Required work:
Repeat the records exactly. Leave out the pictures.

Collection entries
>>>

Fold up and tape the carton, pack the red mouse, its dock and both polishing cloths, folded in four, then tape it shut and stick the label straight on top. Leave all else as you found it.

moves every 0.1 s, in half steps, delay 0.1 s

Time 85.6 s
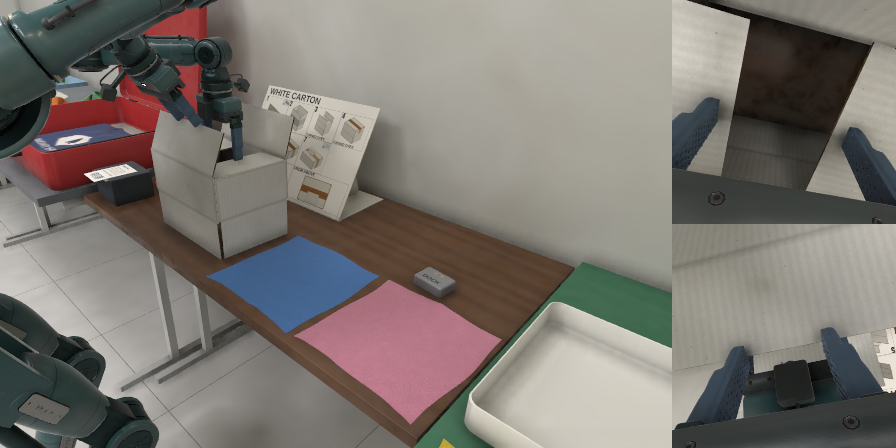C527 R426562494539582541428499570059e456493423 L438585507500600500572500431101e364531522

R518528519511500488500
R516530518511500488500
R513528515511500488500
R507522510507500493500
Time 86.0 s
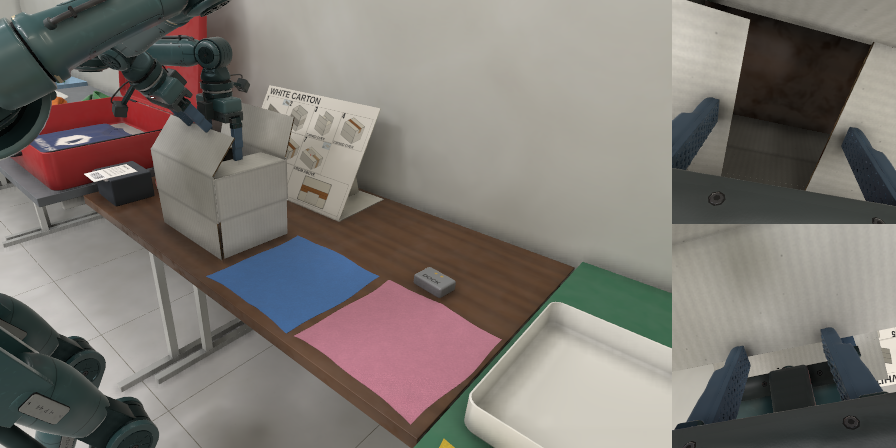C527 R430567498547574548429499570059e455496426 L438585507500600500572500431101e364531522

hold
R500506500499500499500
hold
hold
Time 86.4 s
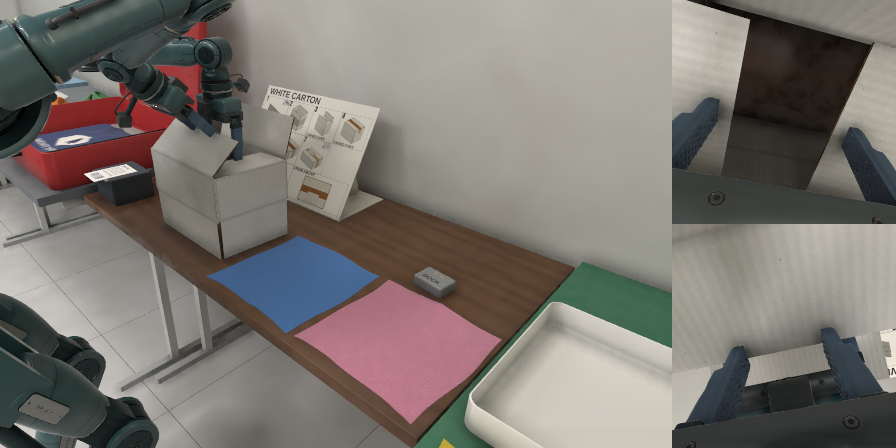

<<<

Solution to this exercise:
Fold up and tape the carton, pack the red mouse, its dock and both polishing cloths, folded in four, then tape it shut and stick the label straight on top. Leave all else as you found it.

moves every 0.1 s, in half steps, delay 0.1 s

Time 85.6 s
C527 R426562494539582541428499570059e456493423 L438585507500600500572500431101e364531522

R518528519511500488500
R516530518511500488500
R513528515511500488500
R507522510507500493500
Time 86.0 s
C527 R430567498547574548429499570059e455496426 L438585507500600500572500431101e364531522

hold
R500506500499500499500
hold
hold
Time 86.4 s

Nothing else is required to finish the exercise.